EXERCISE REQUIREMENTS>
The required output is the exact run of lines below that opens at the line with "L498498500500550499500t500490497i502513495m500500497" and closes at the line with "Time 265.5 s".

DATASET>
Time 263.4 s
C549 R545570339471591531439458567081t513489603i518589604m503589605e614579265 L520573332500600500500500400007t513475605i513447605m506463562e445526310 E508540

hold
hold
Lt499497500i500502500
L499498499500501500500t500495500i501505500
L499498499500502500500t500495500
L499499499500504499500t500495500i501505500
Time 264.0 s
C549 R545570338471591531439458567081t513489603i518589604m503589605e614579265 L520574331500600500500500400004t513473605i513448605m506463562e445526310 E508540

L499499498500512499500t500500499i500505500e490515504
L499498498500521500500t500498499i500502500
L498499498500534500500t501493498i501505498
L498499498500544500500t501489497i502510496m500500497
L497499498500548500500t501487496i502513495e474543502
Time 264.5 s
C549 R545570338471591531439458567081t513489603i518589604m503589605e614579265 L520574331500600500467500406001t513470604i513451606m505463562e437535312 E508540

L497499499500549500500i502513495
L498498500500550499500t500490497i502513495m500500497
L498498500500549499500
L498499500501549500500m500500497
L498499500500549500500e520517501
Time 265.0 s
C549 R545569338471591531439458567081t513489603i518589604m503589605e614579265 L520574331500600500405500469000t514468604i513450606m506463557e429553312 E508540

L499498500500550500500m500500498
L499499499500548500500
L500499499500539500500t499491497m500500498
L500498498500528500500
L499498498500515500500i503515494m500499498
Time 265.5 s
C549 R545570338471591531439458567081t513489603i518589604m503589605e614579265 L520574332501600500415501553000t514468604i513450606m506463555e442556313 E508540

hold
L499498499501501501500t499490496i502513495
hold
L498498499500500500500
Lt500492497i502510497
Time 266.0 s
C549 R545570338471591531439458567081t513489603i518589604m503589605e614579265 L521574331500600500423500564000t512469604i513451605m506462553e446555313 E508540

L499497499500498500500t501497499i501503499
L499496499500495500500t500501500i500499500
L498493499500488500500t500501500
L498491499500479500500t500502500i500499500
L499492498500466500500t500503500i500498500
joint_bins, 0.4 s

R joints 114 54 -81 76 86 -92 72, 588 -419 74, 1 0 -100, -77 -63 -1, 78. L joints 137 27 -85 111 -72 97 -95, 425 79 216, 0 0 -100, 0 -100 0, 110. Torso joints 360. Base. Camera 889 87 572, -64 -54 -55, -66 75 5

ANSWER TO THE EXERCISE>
L498498500500550499500t500490497i502513495m500500497
L498498500500549499500
L498499500501549500500m500500497
L498499500500549500500e520517501
Time 265.0 s
C549 R545569338471591531439458567081t513489603i518589604m503589605e614579265 L520574331500600500405500469000t514468604i513450606m506463557e429553312 E508540

L499498500500550500500m500500498
L499499499500548500500
L500499499500539500500t499491497m500500498
L500498498500528500500
L499498498500515500500i503515494m500499498
Time 265.5 s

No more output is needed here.